Australia Just Hosted The Inaugural World Jousting Championship

You may have watched a joust before — presented as a curious spectacle for a local fair, or as part of the entertainment at a kitschy historical tourist attraction. But you’ve never seen jousting as it happens at St Ives Medieval Faire’s World Jousting Championship. There, it is a serious, dangerous, competitive sport, practised with all the pomp and chivalrous ceremony of the jousts that took place more than 500 years ago.

I’m a serial attendee of medieval festivals, attracted to the heady mix of bright costumes, historical displays and a cheerful community. But St Ives is different to most.

Most notably, the stakes are higher — it’s one of the few jousts where the lances are solid wood and steel, where most include a false tip made of balsa wood or a softer material. Strikes with these lances hit harder, and the possibility of unhorsing is very real — if still fairly uncommon.

For people who are used to the spectacularly explosive splintering of balsa wood lances, solid wood jousts may seem a little underwhelming — strikes don’t connect as often, as the lances are heavier and harder to direct. When they do hit, however, the amount of force behind the strike is unmistakable. It’s no wonder it’s been called the ‘original extreme sport’.

St Ives’ jousters come from across the world to compete — this year’s competition featured knights hailing from The Netherlands, the United Kingdom, Canada, France and Norway, as well as Australia’s three defending knights. The St Ives Faire program leaves spaces for fans of the joust to collect autographs from their favourites.

For a 500-year-old sport, competitive jousting is growing fast. In a world that becomes gripped by Game of Thrones fever for two months of every year, perhaps it’s not so surprising — I overheard more than one jouster being compared to the Knight of Flowers by enthusiastic fans. Despite the sweltering heat of the 35 degree spring weekend, this year’s event seemed larger and more packed with people than I’ve ever seen it.

While most of the events in the main arena played to a packed-out crowd, there’s no denying the joust is the premiere event. Of everything that takes place across the weekend, it’s performed with the most ceremony, and utmost care to historical detail.

First, St Ives’ resident royalty and nobility file in to take the prime seats in the stands, before the herald begins to introduce each knight with an eloquent recounting of their prior achievements, listing their colours in the archaic language of heraldry (red is gules, black is sable, and so on).

Each knight even has a personal motto — from “all resistance is futile” to “my hope is in God” and even “don’t panic”.

Even for those who aren’t completely history-obsessed, the joust offers pure spectacle. Despite the herald’s voice booming over a very modern speaker system, the television cameras set up around the arena and the drone capturing all the action from above, watching the knights thunder down the lists in clouds of dust really does feel like inhabiting a pocket of history.

The Faire is rather strict on this aspect, basing its joust off 15th Century protocol. The Knight Marshal wears traditional livery in his role of scoring the joust from the field, and each knight is required to have two attendants attired in suitable medieval garb. Even the non-reenactors working around the arena wear parti-coloured tunics above their steel-capped work boots.
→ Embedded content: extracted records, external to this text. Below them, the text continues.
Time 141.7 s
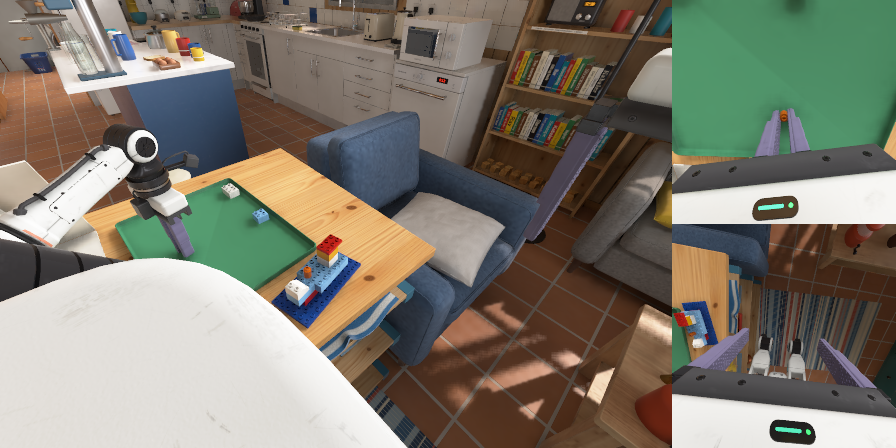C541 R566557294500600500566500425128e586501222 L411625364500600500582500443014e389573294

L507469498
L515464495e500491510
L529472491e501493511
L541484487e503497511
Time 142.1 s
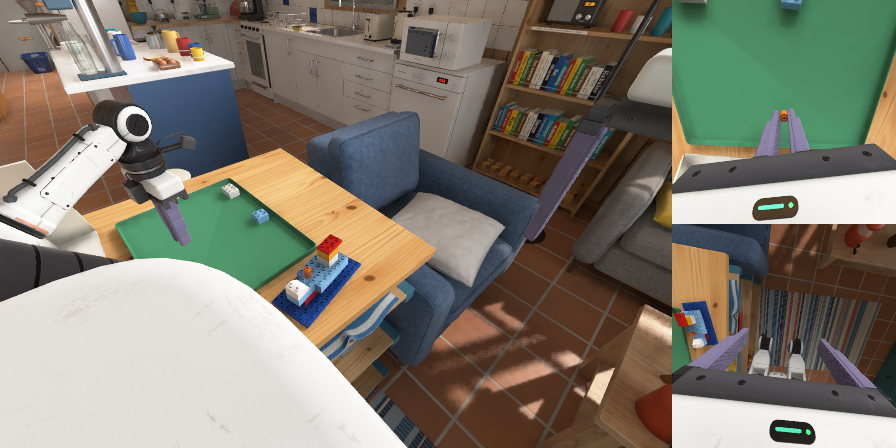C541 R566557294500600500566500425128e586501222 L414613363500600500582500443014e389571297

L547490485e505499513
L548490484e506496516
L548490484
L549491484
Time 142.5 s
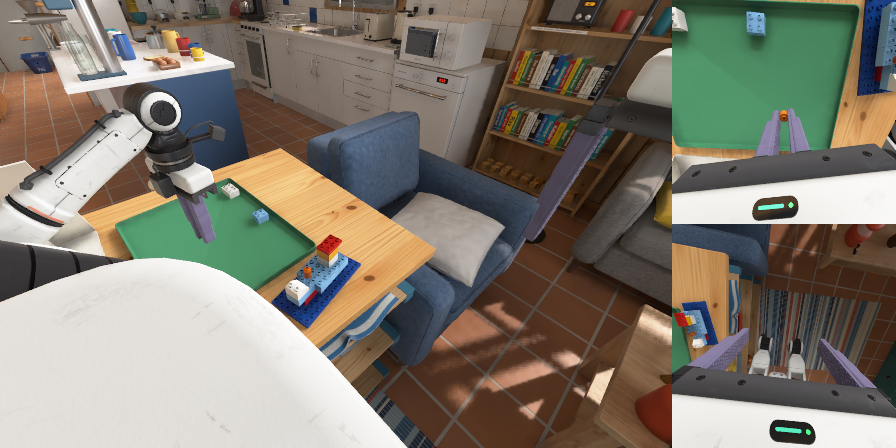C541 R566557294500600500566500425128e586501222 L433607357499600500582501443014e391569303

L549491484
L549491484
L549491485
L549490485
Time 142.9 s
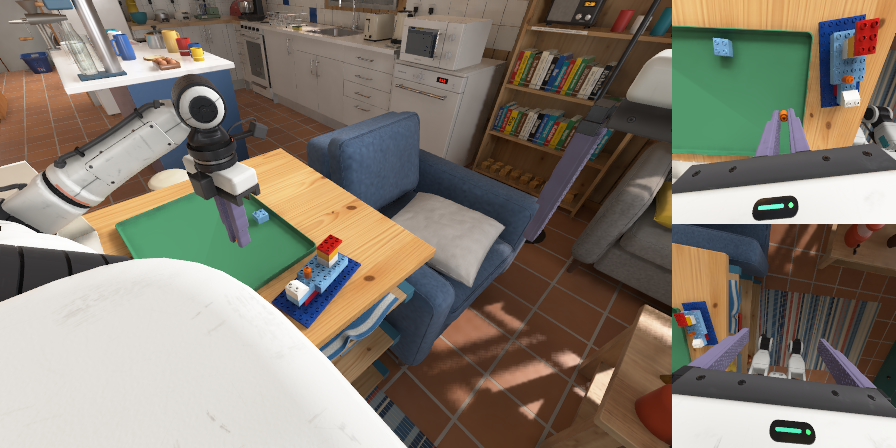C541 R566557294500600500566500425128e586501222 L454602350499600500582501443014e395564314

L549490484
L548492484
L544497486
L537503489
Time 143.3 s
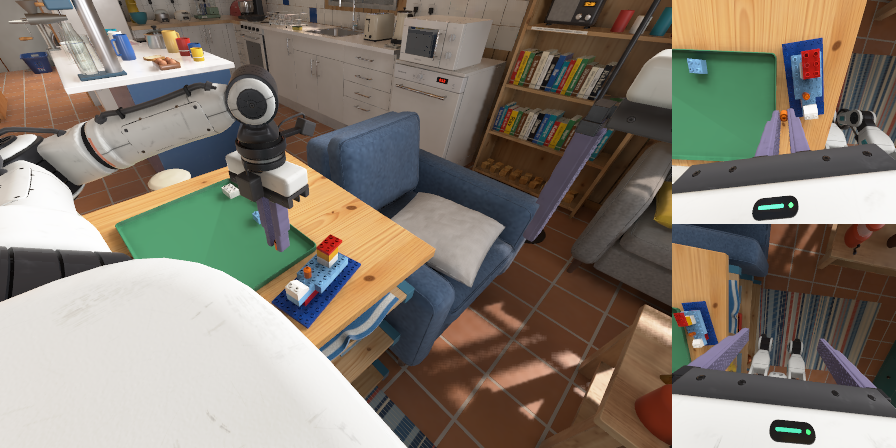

“Knights wear historically accurate armour that weighs around 40kg and charge at opponents astride a horse at a combined speed of 40 km per hour, all this looking through a 5mm slit in a helmet,” said the tournament’s organiser Andrew McKinnon, a jouster himself.

“This type of jousting is the closest thing you can get to the way knights jousted in medieval times.”

But it’s not all dry history. Just like a real-life fantasy story, the eventual winner was also the crowd favourite — Australia’s local hero Sir Phillip Leitch, who had to come back from a distinct disadvantage to win the tournament’s ultimate prize, the Sword of Valour.

Riding a stunning black Friesian stallion named Valiant (who has his own Facebook fanpage), Phillip was more than happy to show off for the excited crowd, prancing, galloping and rearing for the pair’s many fans.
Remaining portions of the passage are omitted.